Only a few minutes had passed before the whistle blew
again. They leapt up and charged forward. Their numbers
shrank as they repeated the action three more times. But
now they were within a hundred yards of the British
lines, so close they could smell the cordite from the
enemy rifles.
‘Well, this is it my friend; I don’t think we’ll survive
the next charge,’ Max called to Dieter, reaching his arm
along the ground. Dieter slid sideways until he could
take Max’s hand in a tight grip.
‘God speed, see you in the hereafter,’ he called.
They rose for the final assault. But the attack started
to falter when the last officers fell, and the soldiers’
courage disappeared as they saw how their numbers had
diminished substantially. Realising they had no hope of
taking the British trenches they fell to the ground.

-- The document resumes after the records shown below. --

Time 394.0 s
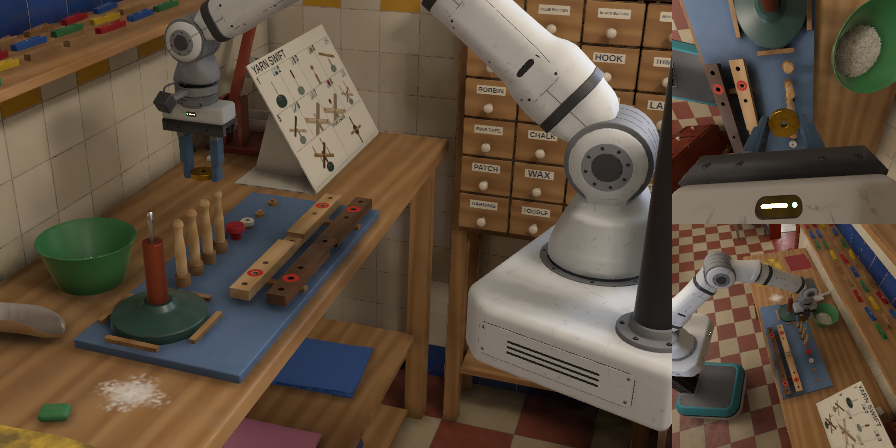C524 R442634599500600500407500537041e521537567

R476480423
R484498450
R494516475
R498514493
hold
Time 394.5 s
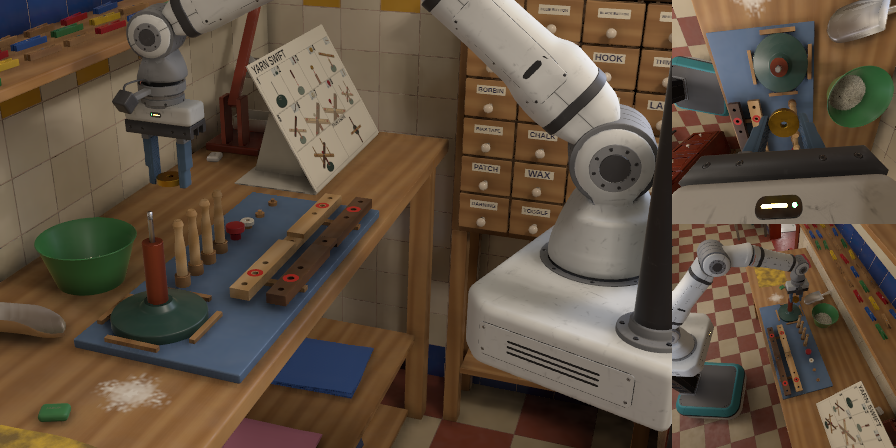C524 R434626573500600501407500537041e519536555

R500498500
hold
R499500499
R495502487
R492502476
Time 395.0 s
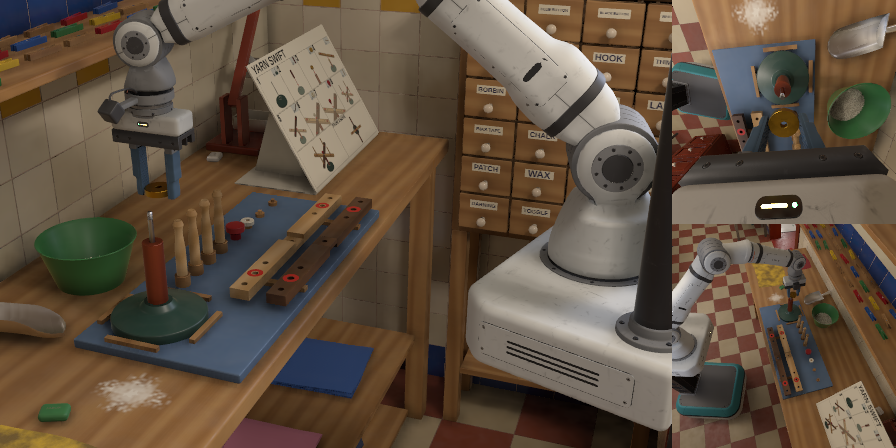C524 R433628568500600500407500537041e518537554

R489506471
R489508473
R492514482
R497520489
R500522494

Then en mass, on the order, they retreated towards their
lines. Some of them tried dragging their fallen comrades
with them and were hit by rifle fire, giving their lives
in an effort to save their comrades.
‘Fix bayonets!’ the sergeant major roared. ‘Charge! Come
on, over the top!’ He leapt up and over, quickly
followed by the Guards who screamed and shouted at the
tops of their voices.
‘Retreat, retreat,’ the sergeant called down the line to
the relief of the troops. Max and Dieter required no
urging and leapt up, racing back to their lines,
followed by the other soldiers.
There was a roar of voices and Max turned to see the
British troops leap out of their trenches, running after
them with fixed bayonets. He and Dieter increased their
pace in a desperate effort to escape. Throwing another
glance over his shoulder, Max saw the British soldiers
catching up to those who were wounded or slow,
bayoneting them in full flight.
A few German soldiers stopped to fire back, and although
some hit their target they were soon overwhelmed and
dealt with severely, being bayoneted a number of times.
Max was almost back at the lines when he tripped over a
fallen soldier. As he recovered himself he expected to
feel a bayonet or bullet strike him at any moment.
Expecting to see the British inches behind him, he
glanced over his shoulder and to his relief saw that
they had ceased their charge and returned to their
lines.
He looked at the soldier he had fallen over and saw he
was still alive. He was only a boy, perhaps eighteen
years old. Blood trickled from the corner of his mouth
and was also slowly spreading over his jacket. The
soldier coughed, and winced in pain. He looked up at
Dieter, his eyes staring up with a look of terror.
‘Help me, please help me, I don’t want to die.’
Max raised his head a little to see the land between
them was still, with no soldiers moving.
‘If I carry him back they’ll shoot me. If I leave him
here he’ll bleed to death before the medics get to him.
I’ll have to live with leaving him to die for the rest
of my life,’ he thought. ‘What a terrible waste of a
young man. He could have been one of my students. How
naïve we were to believe in this horrible war.’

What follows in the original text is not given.